Wildcards are triggered on the transfers page of your FPL team but do not activate until you've made and confirmed your transfers.
Follow these steps to play a Wildcard in your Fantasy Premier League:
1. Go to transfers by clicking the "Transfers" tab of the menu.
2. Remove all the players you want to get rid of. Do this by clicking the 'X' near a player's jersey. The number of points you lose will be displayed in a box at the center of the screen.
3. Once you have transferred more than 2 players out, a button 'Play Wildcard becomes active. You will find it next to 'Auto Pick' and 'Reset' buttons just above your team screen.
4. When you click the Wildcard button, a pop-up window will remind you that the Wildcard won't be activated until the transfers are made and confirmed.
5. Choose new players to replace the ones not needed in your team any longer and click 'Make Transfers'. Another box will pop up to confirm whether you really want to play the Wildcard.
6. Click 'Confirm Transfers (and Play Wildcard )' in case you are sure. You now have till the next game week deadline to tinker with your squad and make any corrections you want.
To be able to enable your chip effectively you should know a set of simple FPL Wildcard rules. As we have already mentioned — you can use it twice per season, whenever you feel your team is in need of some significant changes.
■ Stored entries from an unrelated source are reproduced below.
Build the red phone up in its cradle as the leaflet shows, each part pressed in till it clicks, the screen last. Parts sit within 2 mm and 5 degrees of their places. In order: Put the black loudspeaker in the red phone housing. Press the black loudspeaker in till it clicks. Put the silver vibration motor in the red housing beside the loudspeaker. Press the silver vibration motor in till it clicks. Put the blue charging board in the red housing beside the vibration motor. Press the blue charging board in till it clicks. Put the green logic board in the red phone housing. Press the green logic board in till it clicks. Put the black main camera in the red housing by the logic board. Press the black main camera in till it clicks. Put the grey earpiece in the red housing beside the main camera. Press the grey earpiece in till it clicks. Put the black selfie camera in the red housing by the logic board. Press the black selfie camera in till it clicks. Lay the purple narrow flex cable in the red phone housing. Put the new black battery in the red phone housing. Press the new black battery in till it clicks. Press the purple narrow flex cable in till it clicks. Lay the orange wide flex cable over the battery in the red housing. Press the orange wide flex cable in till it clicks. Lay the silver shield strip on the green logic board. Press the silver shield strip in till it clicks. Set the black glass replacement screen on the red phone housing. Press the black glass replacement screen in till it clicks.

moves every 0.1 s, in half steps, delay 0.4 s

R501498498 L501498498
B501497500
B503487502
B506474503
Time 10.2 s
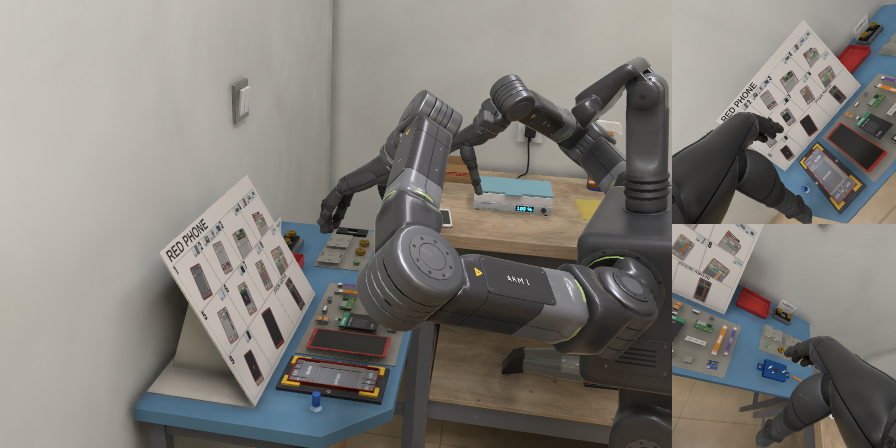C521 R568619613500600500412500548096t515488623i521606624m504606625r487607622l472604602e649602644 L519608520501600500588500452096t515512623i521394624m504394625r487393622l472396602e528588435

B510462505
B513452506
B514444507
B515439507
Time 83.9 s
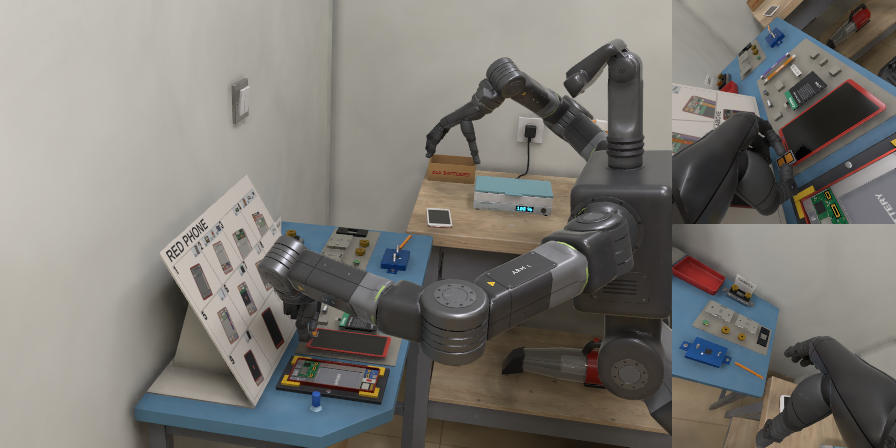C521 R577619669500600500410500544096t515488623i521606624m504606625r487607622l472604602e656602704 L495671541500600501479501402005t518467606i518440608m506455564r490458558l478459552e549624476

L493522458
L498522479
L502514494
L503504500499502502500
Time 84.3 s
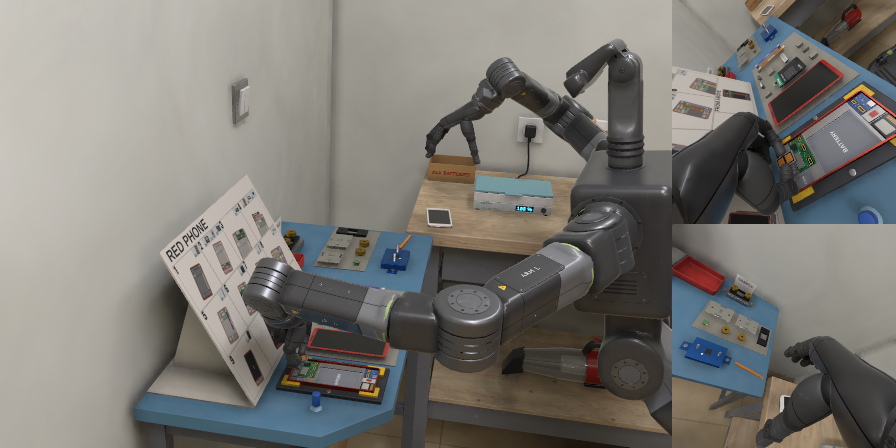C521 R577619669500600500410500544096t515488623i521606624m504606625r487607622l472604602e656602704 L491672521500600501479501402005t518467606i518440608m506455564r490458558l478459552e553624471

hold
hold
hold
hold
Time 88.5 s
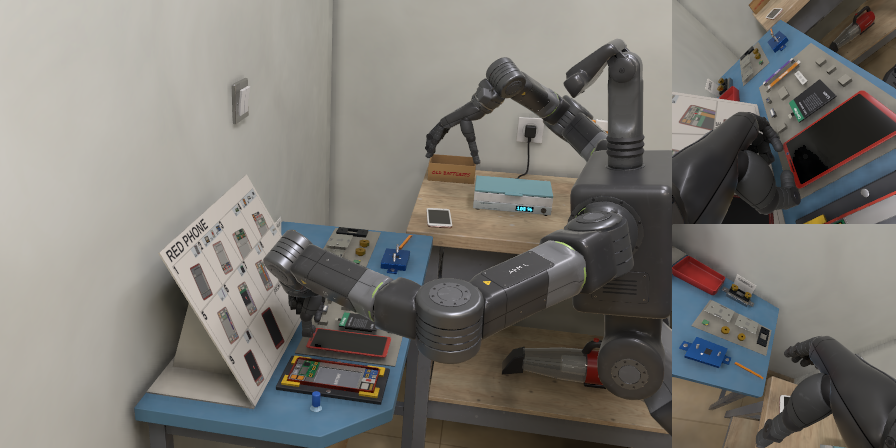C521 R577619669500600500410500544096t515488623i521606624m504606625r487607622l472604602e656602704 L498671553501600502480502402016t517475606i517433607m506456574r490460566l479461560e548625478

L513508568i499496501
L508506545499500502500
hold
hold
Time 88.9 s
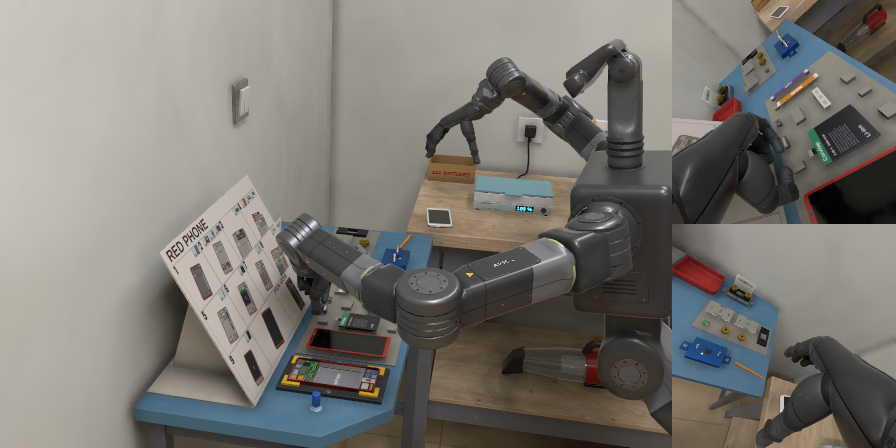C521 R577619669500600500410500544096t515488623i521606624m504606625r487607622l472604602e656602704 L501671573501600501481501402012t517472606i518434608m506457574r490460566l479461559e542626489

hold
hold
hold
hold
However, you should always keep in mind the following rules:
There are two major views regarding the issue of using a Wildcard. There are those who profess using it early on — within the first six Gameweeks. The other point of view is to utilize it as close to the very first wildcard deadline as possible.
The reasoning behind making use of the chip early on is that many things become clear after the first six Gameweeks. You understand which teams have started the season well, which players are on fire and what cheap players are a must-own. If you do not have a certain player at the beginning of the season and he starts lighting the world on fire, the wildcard in Fantasy Premier League in the early stages of the season will allow you to snap him up along with other in-form players you might have missed out on. The Wildcard is the only method to completely overhaul the team of yours if things do not start particularly well for you.
The second benefit of an early Wildcard is increasing your team value.
At the start of a Gameweek, you are able to transfer out any players that are out of form, injured, or have poor forthcoming fixtures. If you manage to transfer in players who are currently on fire, your team value will increase over time. This happens because of the FPL economy. When a player is sold by many players during a Gameweek, his price will most likely drop. The same works the other way around. Players with most net transfer-ins are probably the ones to have their price increased. Once these in-demand players are in your team, they might still continue to increase in price and boost your team value. That means you have more money to spend in the future to alter your squad. There are always a lot of players at the beginning of the season targetted by many managers based on their form. The earlier you identify and buy these players, the better.
Good team value will surely pay dividends throughout the season as it gives you more transfer money. This is usually a big advantage as it allows you to have more premium players in your squad as the campaign unfolds.
There are always situations when a team plays a couple of tough opponents at the start of the season with more favorable fixtures straight after it. You could take advantage of such a situation in case you play your first wildcard early. For instance, Everton plays against Manchester United (A) and Liverpool (H) during the first two Gameweeks. The vast majority of teams will most likely be without Everton assets. In case you're playing your first Wildcard early, you could load up on Everton players when their fixtures start to be easier. Most of the teams will still be without any Everton assets, so you can jump ahead of the pack if they perform well straight away.
The alternative strategy is to preserve your FPL Wildcard until around Boxing Day. The reasoning behind this is much simpler compared to the first strategy. The longer you hold onto your Wildcard, the more info you have available on players who you want to form the backbone of your team in the second part of the season. Moreover, it'll probably enable you to save your next wildcard until the very end of the season, exactly when Double Gameweeks are out and about. Having an opportunity to build a squad full of players with two fixtures a week is a huge advantage.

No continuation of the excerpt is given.